Were he dominating in the polls — and, indeed, were he a
fair prospect for the general election — this might not matter a great deal.
But he is not. Rather, he is demonstrating neatly that while there is a
seemingly endless supply of Bushes who are willing and able to run for
president, the demand for their services has diminished to the vanishing point.
Jeb’s particular combination of maximum baggage and minimum benefit is an
unfortunate one at the best of times. With Donald Trump around, it’s lethal.

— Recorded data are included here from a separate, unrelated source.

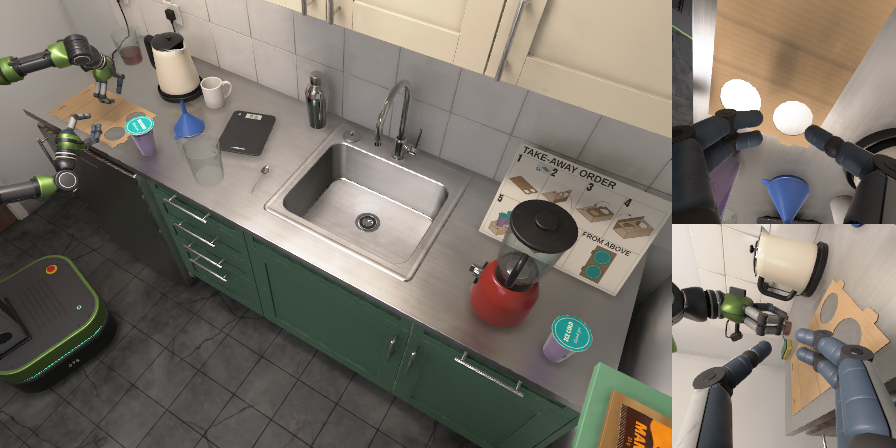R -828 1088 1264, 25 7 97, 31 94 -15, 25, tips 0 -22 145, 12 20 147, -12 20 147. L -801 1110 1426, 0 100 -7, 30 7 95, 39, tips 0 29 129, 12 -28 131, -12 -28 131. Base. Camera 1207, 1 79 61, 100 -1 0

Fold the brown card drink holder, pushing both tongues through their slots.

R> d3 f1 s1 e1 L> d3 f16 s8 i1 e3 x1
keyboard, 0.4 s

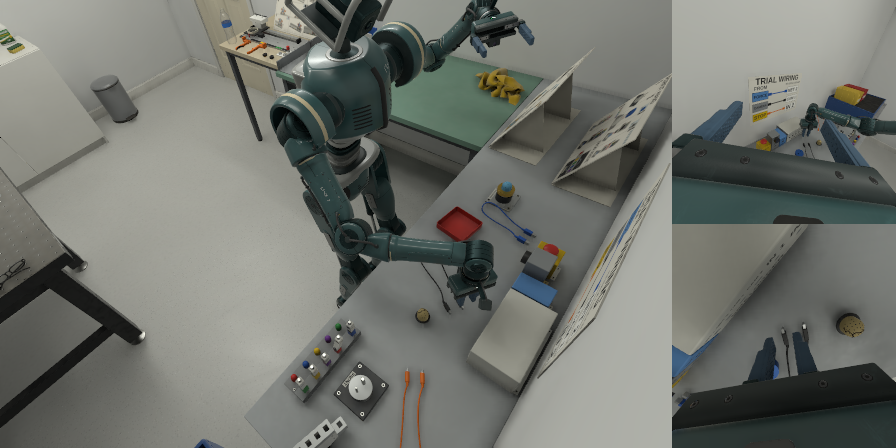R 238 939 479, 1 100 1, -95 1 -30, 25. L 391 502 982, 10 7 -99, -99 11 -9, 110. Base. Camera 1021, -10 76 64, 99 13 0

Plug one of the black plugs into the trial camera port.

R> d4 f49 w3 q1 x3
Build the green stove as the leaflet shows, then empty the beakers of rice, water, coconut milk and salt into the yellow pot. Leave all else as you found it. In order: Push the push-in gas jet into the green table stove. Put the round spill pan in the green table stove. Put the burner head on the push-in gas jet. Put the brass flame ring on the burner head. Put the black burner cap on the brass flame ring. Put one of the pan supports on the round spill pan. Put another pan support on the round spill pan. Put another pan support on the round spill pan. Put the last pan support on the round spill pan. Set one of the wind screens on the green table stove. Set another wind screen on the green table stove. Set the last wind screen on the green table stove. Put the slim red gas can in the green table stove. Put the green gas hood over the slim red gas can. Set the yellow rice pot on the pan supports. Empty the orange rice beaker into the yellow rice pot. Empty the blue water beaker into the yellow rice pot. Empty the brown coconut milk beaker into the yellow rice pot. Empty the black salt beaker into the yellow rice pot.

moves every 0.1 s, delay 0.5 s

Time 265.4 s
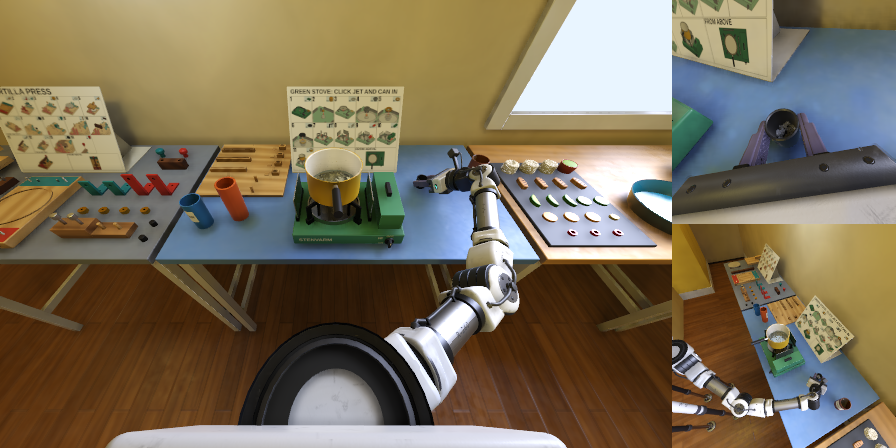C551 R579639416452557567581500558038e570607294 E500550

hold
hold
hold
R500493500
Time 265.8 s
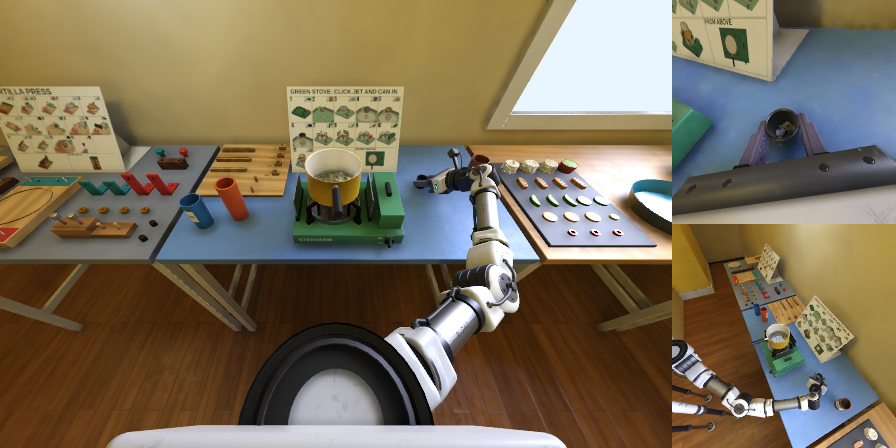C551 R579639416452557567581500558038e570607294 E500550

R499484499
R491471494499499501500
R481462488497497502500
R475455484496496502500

If, as seems likely, Hillary Clinton becomes the
Democratic nominee, the GOP will be presented with a golden opportunity to
fashion a campaign built around the promise of change. Hitherto, it has been
observed that this is one reason why choosing a Bush as the nominee would be a
bad idea: One cannot run the brother of the last Republican president and talk
with a straight face about freshness and advance — especially if one hopes to gain an advantage over an opponent who
is running as swiftly as possible against pretty much all of
her previously held positions. Today, I would like to add to this
hypothesis and ask whether it is a problem that Bush is in the race per se.
What good can it do the Right, I wonder, to get itself
bogged down in defenses of the Iraq war?; to become embroiled in personalized
debates over Middle Eastern chaos?; to hear repeated vestra culpas apropos 9/11? What benefit will conservatism derive
from well-publicized spitting matches between a former president who is trying
to help his brother and a new class that is trying to get away from him? How
useful can it be to force younger candidates — most of whom missed the Iraq
debate entirely — into the same pit as those who have already been tarnished?
I bear Jeb Bush no ill will. Indeed, I must confess that
I find the intense opprobrium that has been cast in his direction somewhat
perplexing in nature. In another set of circumstances, he would perhaps have
been exactly what America needed. But we are not in another set of
circumstances; rather, we are in the midst of an election that has taken an
extremely peculiar turn, and that seems set to continue to make such turns into
the foreseeable future. Life isn’t fair. Events overtake plans. Perhaps the time
for well-meaning lightning rods is coming quickly to a close?